Federal judge reduces award significantly, but grant’s plaintiff’s attorney fees
U.S. District Judge P. Kevin Castel has ordered a big reduction in the damages awarded by a jury last year to Alejandro Martinez, a gay man who suffered an unjustified public lewdness arrest in the men’s room of the World Trade Center PATH station on February 1, 2000.
Last November 18, a federal jury in Manhattan awarded Martinez approximately $1.1 million in damages, finding that his claims of false arrest and malicious prosecution against several named PATH police officers and the Port Authority were supported by evidence that the officers conducted planned arrest sweeps during which they targeted people they thought were gay even though they did not observe them violating any laws, in order to meet a quota of citations and fines. The jury accepted Martinez’s claim he had been prosecuted for public lewdness even though there was no “probable cause” for his arrest.
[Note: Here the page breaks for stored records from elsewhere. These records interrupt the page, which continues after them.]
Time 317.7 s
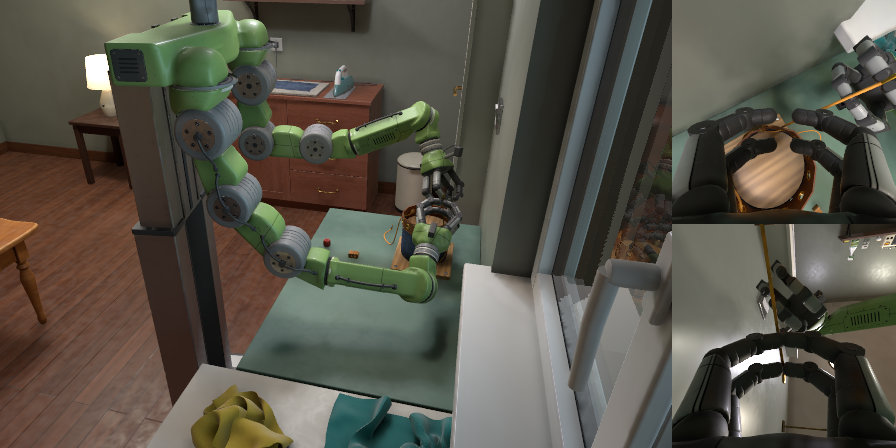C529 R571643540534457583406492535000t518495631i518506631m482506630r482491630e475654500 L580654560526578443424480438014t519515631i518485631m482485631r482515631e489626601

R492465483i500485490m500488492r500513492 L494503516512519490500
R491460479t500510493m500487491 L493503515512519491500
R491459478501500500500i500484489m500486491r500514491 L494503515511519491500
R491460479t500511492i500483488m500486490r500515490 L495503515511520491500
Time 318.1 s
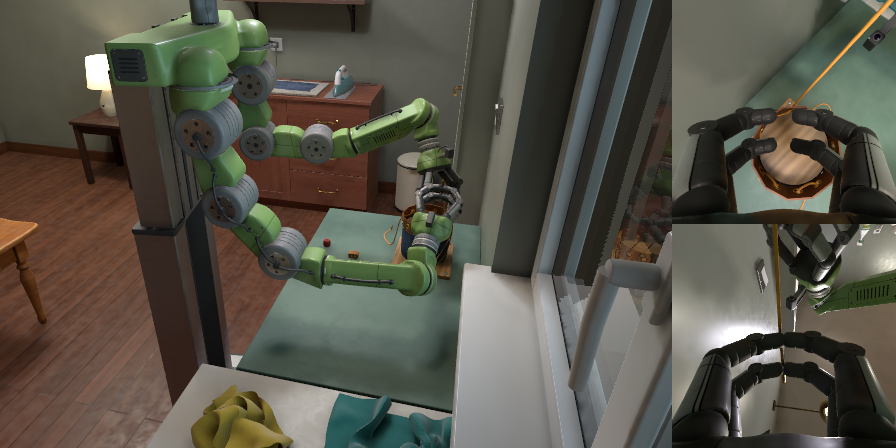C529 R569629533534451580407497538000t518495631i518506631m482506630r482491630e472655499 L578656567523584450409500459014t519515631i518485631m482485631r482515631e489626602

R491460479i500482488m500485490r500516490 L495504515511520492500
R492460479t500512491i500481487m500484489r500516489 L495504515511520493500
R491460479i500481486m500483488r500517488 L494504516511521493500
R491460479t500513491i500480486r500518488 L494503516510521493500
Defendants filed motions to set aside the verdict or reduce the damage awards. Most of Castel’s September 2 opinion was devoted to an extensive review of trial evidence, after which he concluded that the defense motions to overturn the verdict or to order a new trial should be denied, since the merits of the case supported the jury’s conclusion in Martinez’s favor. However, Castel found that the damages awarded were excessive, and ordered them reduced to $464,000.
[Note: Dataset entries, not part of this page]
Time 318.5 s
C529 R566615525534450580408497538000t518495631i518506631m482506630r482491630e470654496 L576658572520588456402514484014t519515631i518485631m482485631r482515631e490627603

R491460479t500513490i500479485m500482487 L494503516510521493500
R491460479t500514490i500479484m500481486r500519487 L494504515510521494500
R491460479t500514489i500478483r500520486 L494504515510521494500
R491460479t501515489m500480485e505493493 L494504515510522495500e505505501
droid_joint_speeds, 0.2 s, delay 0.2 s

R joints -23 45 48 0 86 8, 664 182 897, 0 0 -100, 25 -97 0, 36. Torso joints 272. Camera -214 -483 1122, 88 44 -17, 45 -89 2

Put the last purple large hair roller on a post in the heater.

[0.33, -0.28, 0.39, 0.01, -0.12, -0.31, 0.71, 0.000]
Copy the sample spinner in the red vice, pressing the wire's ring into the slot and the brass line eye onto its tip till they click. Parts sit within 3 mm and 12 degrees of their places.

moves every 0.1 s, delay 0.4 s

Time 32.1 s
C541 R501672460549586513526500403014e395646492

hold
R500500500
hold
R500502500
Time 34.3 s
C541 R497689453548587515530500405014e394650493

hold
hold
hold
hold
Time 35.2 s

However, Martinez’s attorneys prevailed in their motion seeking an award of fees and costs in an amount of $264,322.76, on top of the reduced damages award, so the total bill to the Port Authority will run to more than $725,000 unless the agency decides to appeal further. Should it do so and lose, it would probably get hit for an additional attorneys fees award.
Martinez sought compensation for his “emotional distress, mental anguish, and loss of liberty” in connection with his arrest, after which he was detained for 19 hours under conditions he found traumatic and degrading. He also sought compensation for therapy costs, for the additional distress he suffered when he had to appear in court to face the charges against him, ultimately dismissed, and for legal expenses incurred in defending himself at that trial.
Castel had no problem affirming the jury’s award of $1,000 for therapy expenses, $3,000 for legal expenses in defending the criminal case, and $100,000 to compensate for the emotional distress and mental anguish of standing trial on unwarranted charges. But he considered the $1 million awarded for the arrest and detention far in excess of what could be justified. Castel looked at comparable awards for emotional distress and loss of liberty.
“An award above $200,000 would exceed a permissible award for the pain and suffering that Martinez faced as a result of the false arrest,” Castel wrote. “Martinez was not subjected to physical assault,” a factor held to justify higher damage awards in other cases. “The evidence supports the conclusion that he experienced considerable anguish because of his arrest. This included sleeplessness, loss of appetite, anxiety bouts, cessation of social, volunteer, and church activities, ideations of suicide, and concerns about his immigration status.”
Castel found that an award of $200,000 would not “shock the judicial conscience, ” and that an additional $160,000 award for the period of improper detention would be appropriate, resulting in a reduction from one million to $360,000.
However, Castel did not find any ground to reduce the jury’s award for malicious prosecution, the inappropriate prosecution of Castel on unwarranted charges resulting in the emotional distress of having to stand trial on these phony charges.
“Martinez appeared in state trial court to defend himself from the charge of public lewdness, a highly stigmatizing charge,” he wrote. “Martinez stated that the trial made him feel desperate, nervous, and ‘like a madman.’”
The jurors also heard testimony about “intimidating conduct” by Port Authority police officers who originally arrested Martinez when they saw him coming through the station again en route from his New Jersey home to his court appearance in June 2000.
The Port Authority opposed a large part of the attorney fee award, claiming that Martinez’s attorneys wasted significant time in attempts to find evidence of anti-gay bias by the Port Authority during extensive pretrial discovery of documents. Castel found that although the extensive discovery did not turn up “a smoking gun, there is no evidence indicating that it was frivolous, dilatory, or otherwise constituted harassment” of the Port Authority. He was also persuaded by Martinez’s evidence that “the Port Authority conducted sweeps without regard to probable cause,” justifying the investigation on his attorney’s part.
Martinez was represented by Michael L. Spiegel, his lead trial counsel, with the assistance of additional attorneys.